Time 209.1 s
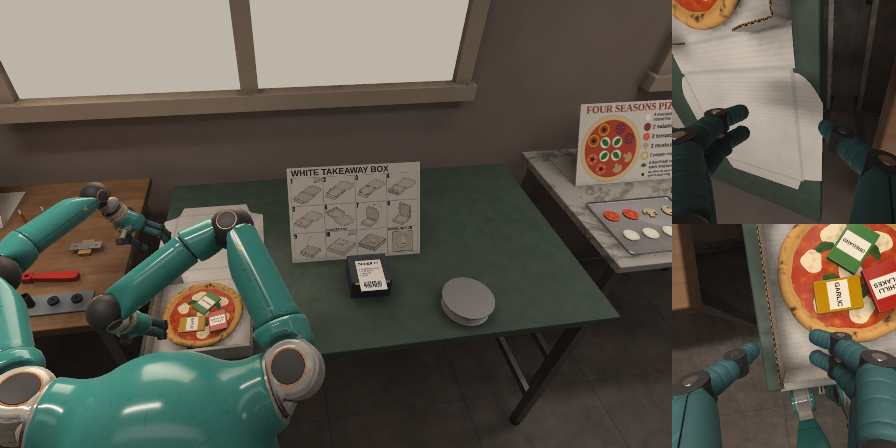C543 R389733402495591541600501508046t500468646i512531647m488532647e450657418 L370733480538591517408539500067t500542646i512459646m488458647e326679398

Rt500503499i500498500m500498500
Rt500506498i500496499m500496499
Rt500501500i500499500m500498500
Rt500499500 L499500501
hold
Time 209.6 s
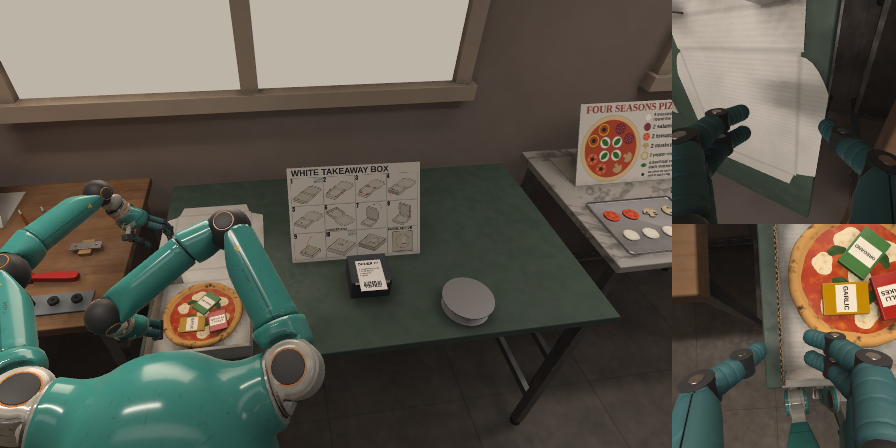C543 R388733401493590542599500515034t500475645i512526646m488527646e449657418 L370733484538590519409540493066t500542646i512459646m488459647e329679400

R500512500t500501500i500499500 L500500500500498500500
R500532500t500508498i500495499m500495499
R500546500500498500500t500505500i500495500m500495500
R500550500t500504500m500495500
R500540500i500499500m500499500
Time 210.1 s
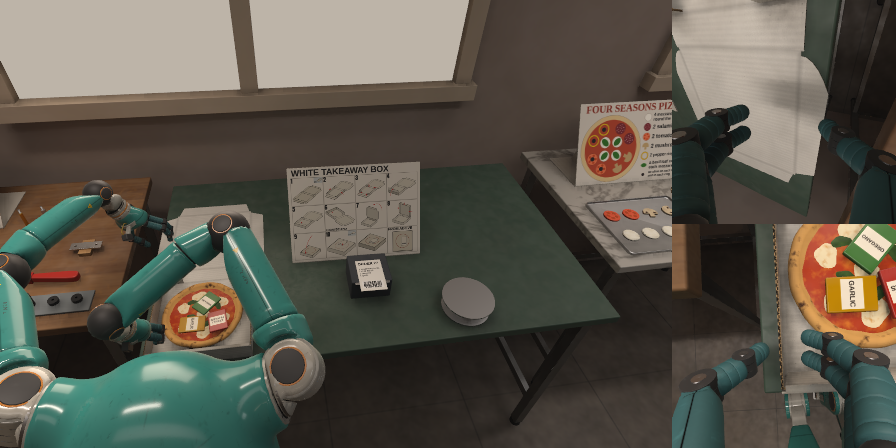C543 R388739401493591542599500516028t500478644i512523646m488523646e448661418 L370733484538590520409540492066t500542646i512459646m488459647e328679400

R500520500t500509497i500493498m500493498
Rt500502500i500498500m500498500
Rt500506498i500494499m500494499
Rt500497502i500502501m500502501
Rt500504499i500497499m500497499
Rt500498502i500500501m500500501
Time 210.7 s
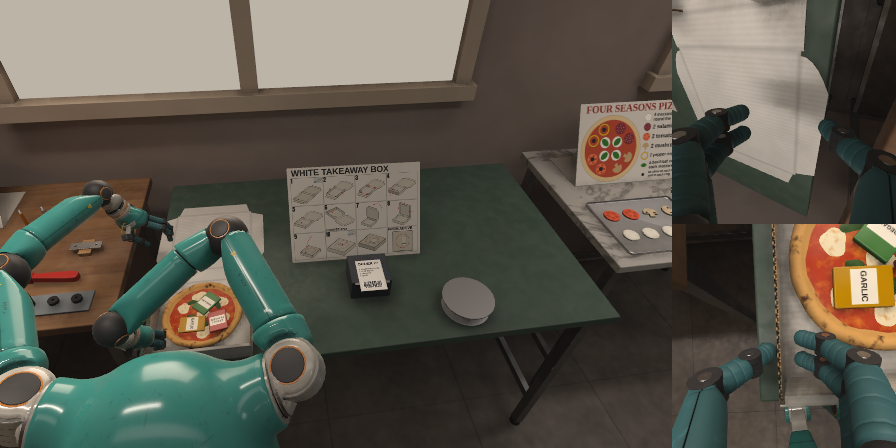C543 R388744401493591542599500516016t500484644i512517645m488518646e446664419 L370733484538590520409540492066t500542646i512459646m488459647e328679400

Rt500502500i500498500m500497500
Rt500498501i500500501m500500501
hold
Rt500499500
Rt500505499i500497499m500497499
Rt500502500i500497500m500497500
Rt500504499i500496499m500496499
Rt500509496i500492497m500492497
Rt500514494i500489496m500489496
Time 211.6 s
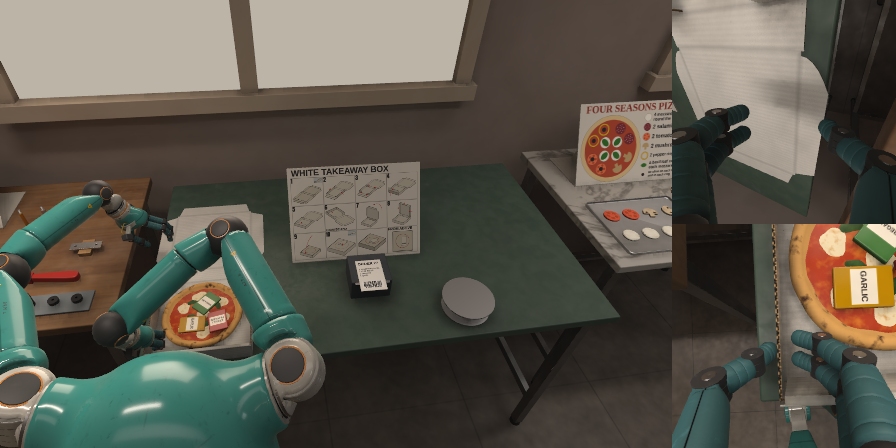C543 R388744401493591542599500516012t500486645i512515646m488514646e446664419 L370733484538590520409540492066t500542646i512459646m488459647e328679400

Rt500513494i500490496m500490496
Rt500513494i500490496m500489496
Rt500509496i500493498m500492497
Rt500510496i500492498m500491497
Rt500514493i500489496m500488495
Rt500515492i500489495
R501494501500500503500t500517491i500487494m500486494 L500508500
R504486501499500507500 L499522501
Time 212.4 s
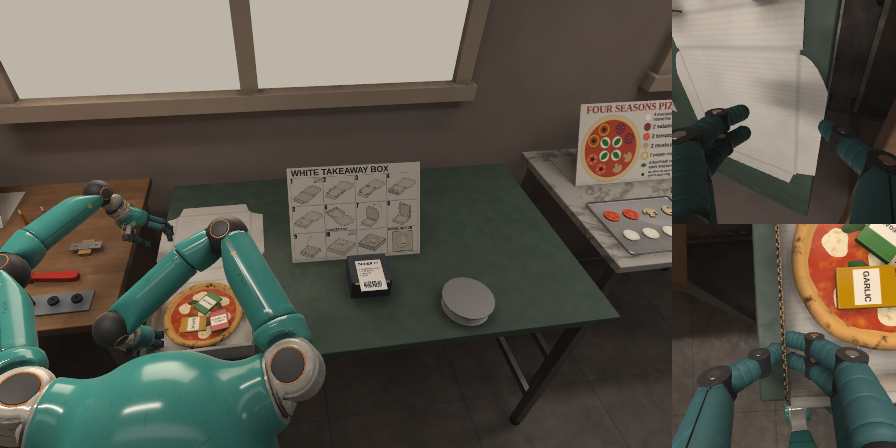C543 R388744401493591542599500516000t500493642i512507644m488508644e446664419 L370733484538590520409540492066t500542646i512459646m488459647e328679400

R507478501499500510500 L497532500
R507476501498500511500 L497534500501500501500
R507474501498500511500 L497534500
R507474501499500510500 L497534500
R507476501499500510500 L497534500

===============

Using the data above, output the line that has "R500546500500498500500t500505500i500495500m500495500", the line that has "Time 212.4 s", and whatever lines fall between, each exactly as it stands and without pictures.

R500546500500498500500t500505500i500495500m500495500
R500550500t500504500m500495500
R500540500i500499500m500499500
Time 210.1 s
C543 R388739401493591542599500516028t500478644i512523646m488523646e448661418 L370733484538590520409540492066t500542646i512459646m488459647e328679400

R500520500t500509497i500493498m500493498
Rt500502500i500498500m500498500
Rt500506498i500494499m500494499
Rt500497502i500502501m500502501
Rt500504499i500497499m500497499
Rt500498502i500500501m500500501
Time 210.7 s
C543 R388744401493591542599500516016t500484644i512517645m488518646e446664419 L370733484538590520409540492066t500542646i512459646m488459647e328679400

Rt500502500i500498500m500497500
Rt500498501i500500501m500500501
hold
Rt500499500
Rt500505499i500497499m500497499
Rt500502500i500497500m500497500
Rt500504499i500496499m500496499
Rt500509496i500492497m500492497
Rt500514494i500489496m500489496
Time 211.6 s
C543 R388744401493591542599500516012t500486645i512515646m488514646e446664419 L370733484538590520409540492066t500542646i512459646m488459647e328679400

Rt500513494i500490496m500490496
Rt500513494i500490496m500489496
Rt500509496i500493498m500492497
Rt500510496i500492498m500491497
Rt500514493i500489496m500488495
Rt500515492i500489495
R501494501500500503500t500517491i500487494m500486494 L500508500
R504486501499500507500 L499522501
Time 212.4 s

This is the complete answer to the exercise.